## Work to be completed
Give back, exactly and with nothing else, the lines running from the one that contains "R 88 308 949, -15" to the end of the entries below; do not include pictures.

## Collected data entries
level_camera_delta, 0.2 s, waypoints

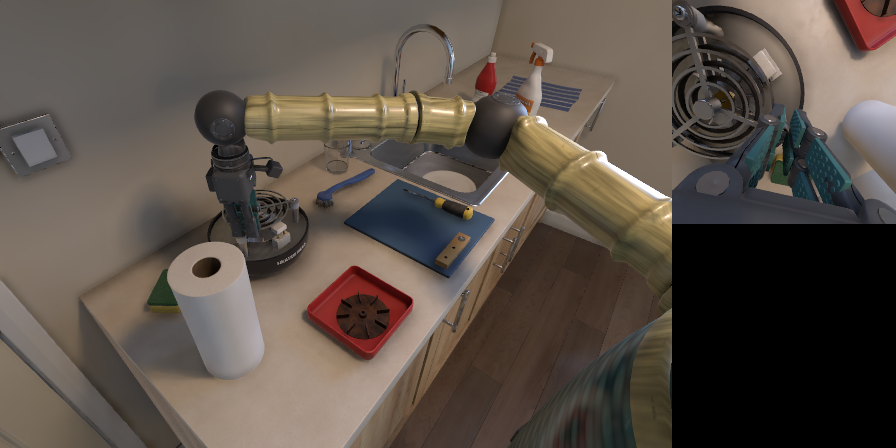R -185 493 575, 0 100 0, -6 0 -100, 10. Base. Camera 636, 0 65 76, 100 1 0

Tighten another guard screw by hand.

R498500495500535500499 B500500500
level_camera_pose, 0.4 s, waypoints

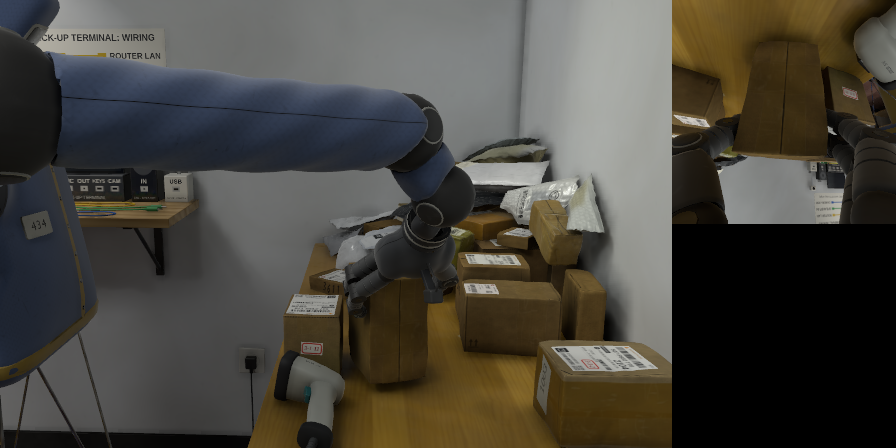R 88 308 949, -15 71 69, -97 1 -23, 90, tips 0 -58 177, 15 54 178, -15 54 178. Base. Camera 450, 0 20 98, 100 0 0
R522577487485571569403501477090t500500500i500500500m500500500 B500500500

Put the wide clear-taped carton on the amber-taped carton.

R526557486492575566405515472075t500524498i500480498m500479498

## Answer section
R 88 308 949, -15 71 69, -97 1 -23, 90, tips 0 -58 177, 15 54 178, -15 54 178. Base. Camera 450, 0 20 98, 100 0 0
R522577487485571569403501477090t500500500i500500500m500500500 B500500500

Put the wide clear-taped carton on the amber-taped carton.

R526557486492575566405515472075t500524498i500480498m500479498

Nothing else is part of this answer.